FDI Shuns China as Microsoft/Apple Face Probes

Foreign direct investment into China, a gauge of external confidence, slumped to a four-year low amid antitrust probes into multinational companies that have spurred a letter of complaint from the U.S.

Inbound investment was $7.2 billion in August, down 14 percent from a year earlier, the Ministry of Commerce said on 16 September in Beijing after a 17 percent drop in July. It was the first back-to-back decline of more than 10 percent since 2009.

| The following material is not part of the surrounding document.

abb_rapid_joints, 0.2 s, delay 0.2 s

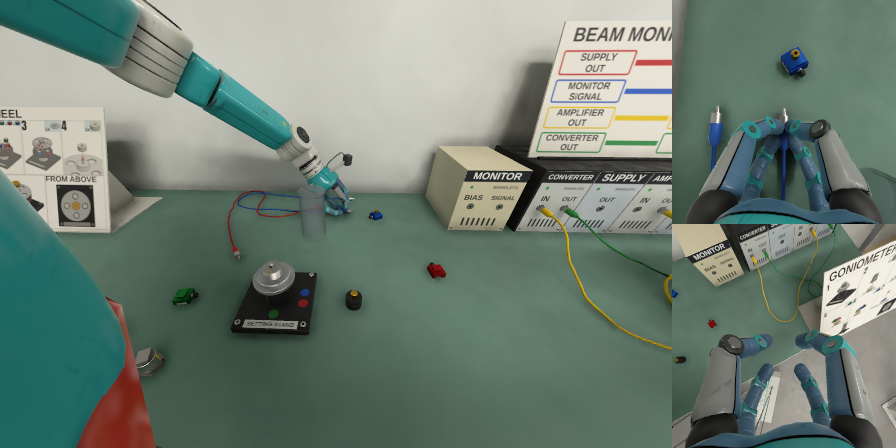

U.S. Treasury Secretary Jacob J. Lew said in a missive to Vice Premier Wang Yang that China is using competition law to force companies to cut prices its consumers pay for products relying on foreign intellectual property.

‘No Relation’

The July and August declines in FDI have “no relation” to China’s anti-monopoly measures, Shen Danyang, a Commerce Ministry spokesman, said at a briefing in Beijing on 16 September without elaborating, according to a transcript on the ministry’s website. China can still attract $120 billion in inbound investment in 2014, he said at a separate briefing.

Lew’s complaint follows criticism from the main U.S. and European business lobbies in China that authorities in the world’s second-biggest economy are discriminating against non-Chinese corporations. Dozens of foreign companies are being targeted in probes, with regulators opening an anti-monopoly investigation into Microsoft Corp. in July and state media accusing Apple Inc. of using its iPhone to steal state secrets.

Volkswagen AG’s Audi, Bayerische Motoren Werke AG, Daimler AG’s Mercedes-Benz, Tata Motors Ltd.’s Jaguar Land Rover, Fiat SpA’s Chrysler, Toyota Motor Corp. and Honda Motor Co. have all announced price cuts of vehicles or spare parts since July in the wake of probes.

General Motors Co. said last month that its joint venture with SAIC Motor Corp. has been responding to regulator requests since 2012.

Authorities raided the offices of software maker Microsoft in July, while Qualcomm Inc. and Mead Johnson Nutrition Co. have also fallen under anti-monopoly scrutiny in China.